A primeira missão de Bidu foi saber como estava seu sogro. Ele precisava acalmar sua esposa, desesperada por notícias do pai dela. O jogador levou quatro horas e meia para percorrer um trajeto que costuma fazer em 20 minutos. No meio do caminho, a cada metro percorrido de carro ou a pé, encontrou o caos. Corpos espalhados. Casas destruídas. Ruas devastadas. Naquele momento, ele soube que havia perdido parte das pessoas com quem conviveu por três décadas no bairro de Conselheiro Paulino.

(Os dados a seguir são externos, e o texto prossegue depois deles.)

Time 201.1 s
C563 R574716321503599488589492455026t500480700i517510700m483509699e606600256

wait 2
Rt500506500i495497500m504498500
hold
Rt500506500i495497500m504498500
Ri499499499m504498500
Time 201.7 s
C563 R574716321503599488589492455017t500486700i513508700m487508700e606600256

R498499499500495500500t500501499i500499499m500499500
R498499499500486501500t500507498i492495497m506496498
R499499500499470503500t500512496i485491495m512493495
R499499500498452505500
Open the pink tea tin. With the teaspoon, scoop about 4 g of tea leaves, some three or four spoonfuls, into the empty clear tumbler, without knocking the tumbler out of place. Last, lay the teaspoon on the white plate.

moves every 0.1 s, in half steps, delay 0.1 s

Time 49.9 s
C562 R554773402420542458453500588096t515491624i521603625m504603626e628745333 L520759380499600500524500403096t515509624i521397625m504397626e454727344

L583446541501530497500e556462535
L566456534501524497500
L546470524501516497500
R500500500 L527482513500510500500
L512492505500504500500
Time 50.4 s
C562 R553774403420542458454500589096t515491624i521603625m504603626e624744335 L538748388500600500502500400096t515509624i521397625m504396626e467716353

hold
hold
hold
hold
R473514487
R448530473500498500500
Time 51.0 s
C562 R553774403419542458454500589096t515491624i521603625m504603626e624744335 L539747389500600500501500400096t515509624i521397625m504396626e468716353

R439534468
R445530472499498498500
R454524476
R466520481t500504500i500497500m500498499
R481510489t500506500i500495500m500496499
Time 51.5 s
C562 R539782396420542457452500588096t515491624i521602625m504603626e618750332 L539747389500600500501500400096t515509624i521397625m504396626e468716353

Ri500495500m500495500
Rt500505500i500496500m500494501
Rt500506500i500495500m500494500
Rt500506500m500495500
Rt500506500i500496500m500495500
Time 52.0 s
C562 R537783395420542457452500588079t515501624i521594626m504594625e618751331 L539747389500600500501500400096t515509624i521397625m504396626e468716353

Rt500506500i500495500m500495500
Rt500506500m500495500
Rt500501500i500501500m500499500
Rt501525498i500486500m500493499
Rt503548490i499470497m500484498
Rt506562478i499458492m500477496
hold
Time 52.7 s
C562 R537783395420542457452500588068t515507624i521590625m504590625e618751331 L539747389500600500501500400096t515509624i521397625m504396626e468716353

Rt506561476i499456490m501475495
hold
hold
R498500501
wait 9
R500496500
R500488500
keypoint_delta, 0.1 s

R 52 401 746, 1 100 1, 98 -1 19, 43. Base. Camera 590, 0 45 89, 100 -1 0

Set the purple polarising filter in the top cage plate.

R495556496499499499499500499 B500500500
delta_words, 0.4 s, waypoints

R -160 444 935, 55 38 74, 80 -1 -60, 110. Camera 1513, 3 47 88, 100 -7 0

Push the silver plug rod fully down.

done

O sogro de Bidu estava bem. Os parentes diretos do volante também haviam sobrevivido. A partir desta certeza, o jogador levou mais quatro horas para retornar até onde estava sua esposa e tranquilizá-la. Não havia comunicação na cidade. O jeito foi percorrer o caminho de volta, falar rapidamente com ela e retornar mais uma vez a Conselheiro Paulino. Ele precisava doar suas forças ao bairro.
- Vi pessoas cavando com as mãos. Ajudei como podia. Quando percebia que havia um corpo, ficava mais longe. Não podia ver aquilo. Vai ficar marcado para sempre – disse o jogador.
Os corpos espalhados pelo bairro eram de pessoas conhecidas dele. Por um simples motivo: ele conhece todos que moram lá. Na terça-feira, o jogador percorreu as ruas de Nova Friburgo com a reportagem do GLOBOESPORTE.COM. Foi comentando o que via, descrevendo o caos.
- Aqui acharam um carro com quatro caveiras dentro.
- Aquela barreira matou vários amigos meus.
- Aqui morreu muita gente.
- Aquele morro ali está condenado. Meus tios moram ali. Quando começa a chover, sai todo mundo.